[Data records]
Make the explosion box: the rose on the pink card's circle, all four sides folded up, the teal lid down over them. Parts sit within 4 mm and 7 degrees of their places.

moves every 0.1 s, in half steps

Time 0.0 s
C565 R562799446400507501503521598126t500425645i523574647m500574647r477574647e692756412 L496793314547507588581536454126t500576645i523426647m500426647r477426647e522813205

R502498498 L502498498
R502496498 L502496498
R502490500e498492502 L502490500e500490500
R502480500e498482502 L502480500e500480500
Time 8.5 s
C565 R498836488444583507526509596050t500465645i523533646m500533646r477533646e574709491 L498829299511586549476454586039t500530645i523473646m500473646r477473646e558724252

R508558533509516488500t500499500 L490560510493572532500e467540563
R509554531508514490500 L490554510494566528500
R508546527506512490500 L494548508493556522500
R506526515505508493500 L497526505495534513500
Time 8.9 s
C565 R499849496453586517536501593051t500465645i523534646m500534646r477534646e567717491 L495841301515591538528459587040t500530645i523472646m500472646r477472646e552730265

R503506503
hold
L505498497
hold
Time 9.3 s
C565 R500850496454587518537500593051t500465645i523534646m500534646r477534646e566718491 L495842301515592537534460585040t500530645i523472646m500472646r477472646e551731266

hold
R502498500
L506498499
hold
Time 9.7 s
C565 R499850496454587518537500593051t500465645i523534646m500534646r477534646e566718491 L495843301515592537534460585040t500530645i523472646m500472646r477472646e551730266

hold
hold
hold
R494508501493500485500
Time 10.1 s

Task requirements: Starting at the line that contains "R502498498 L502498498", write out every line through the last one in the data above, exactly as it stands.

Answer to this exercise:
R502498498 L502498498
R502496498 L502496498
R502490500e498492502 L502490500e500490500
R502480500e498482502 L502480500e500480500
Time 8.5 s
C565 R498836488444583507526509596050t500465645i523533646m500533646r477533646e574709491 L498829299511586549476454586039t500530645i523473646m500473646r477473646e558724252

R508558533509516488500t500499500 L490560510493572532500e467540563
R509554531508514490500 L490554510494566528500
R508546527506512490500 L494548508493556522500
R506526515505508493500 L497526505495534513500
Time 8.9 s
C565 R499849496453586517536501593051t500465645i523534646m500534646r477534646e567717491 L495841301515591538528459587040t500530645i523472646m500472646r477472646e552730265

R503506503
hold
L505498497
hold
Time 9.3 s
C565 R500850496454587518537500593051t500465645i523534646m500534646r477534646e566718491 L495842301515592537534460585040t500530645i523472646m500472646r477472646e551731266

hold
R502498500
L506498499
hold
Time 9.7 s
C565 R499850496454587518537500593051t500465645i523534646m500534646r477534646e566718491 L495843301515592537534460585040t500530645i523472646m500472646r477472646e551730266

hold
hold
hold
R494508501493500485500
Time 10.1 s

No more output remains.